Atheros Communications, Inc. ("Atheros" or the Company) is a chipset manufacturer in the wired and wireless communications industry.
According to the Complaint filed February 10, 2011, on January 5, 2011, Atheros and Qualcomm issued a press release announcing that they had entered into a definitive Merger Agreement for Qualcomm to acquire Atheros, in a deal valued at approximately $3.2 billion (the "Merger"). Under the terms of the Merger, Atheros shareholders will receive $45.00 per share in cash for each share of Atheros they own.
Instead of allowing Atheros' shareholders to benefit from the Company's improving growth potential, the Merger will provide Qualcomm — while the Company's stock remains undervalued — with the ability to recognize the remarkable potential Atheros has as a company in the rapidly growing wireless market. In addition to the benefits conferred on Qualcomm to the detriment of the Company's shareholders, the Merger will also provide Atheros insiders with a windfall in the form of lucrative continued employment, change-of-control benefits, and the immediate cash-out of stock options and restricted stock units ("RSUs"), whether or not they are currently vested.
Moreover, the proposed acquisition is a coercive transaction designed to divest Atheros' shareholders of their interest in the Company without material information necessary to cast an informed vote in favor of the Merger.
As such, the Merger, if consummated, will unlawfully divest Atheros' public stockholders of their holdings in the Company.
In pursuing the unlawful plan to facilitate the Merger, each of the Defendants violated applicable law by directly breaching and/or aiding the other Defendants' breaches of their fiduciary duties of loyalty, due care, independence, good faith and fair dealing.
On April 11, 2011, the Defendants filed a motion to dismiss. The motion was dismissed as moot on June 25, 2011. The Plaintiffs are permitted to file an amended Complaint, which they did on June 30, 2011.
On December 12, 2011, Joel Krieger was appointed the lead Plaintiff and Faruqi & Faruqi, LLP as lead Counsel.

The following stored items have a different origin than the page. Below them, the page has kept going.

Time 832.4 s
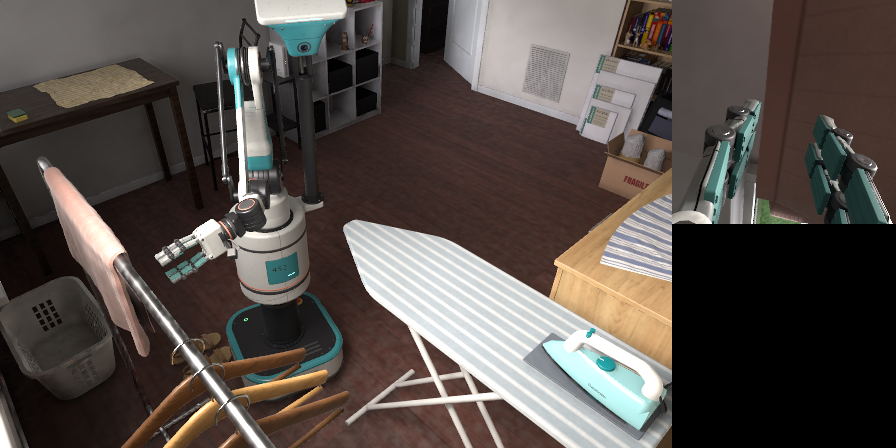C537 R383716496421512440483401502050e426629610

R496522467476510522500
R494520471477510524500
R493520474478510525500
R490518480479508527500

On May 29, 2012, the Court issued an order granting Defendants' motions to dismiss. Plaintiff’s claims under Section 14(a) and 20(a) of the Securities Exchange Act are dismissed without prejudice. Plaintiff’s equitable claim for attorneys’ fees and expenses is dismissed with prejudice. Because Plaintiff’s equitable claim for attorneys’ fees and expenses was the only claim asserted against Qualcomm and T Merger, these Defendants are dismissed with prejudice. Plaintiff may file an amended Complaint that addresses the deficiencies identified in this Order by June 21, 2012.
On June 13, 2012, the Court issued an order granting the stipulation for dismissal of this action. The Clerk was directed to close the file.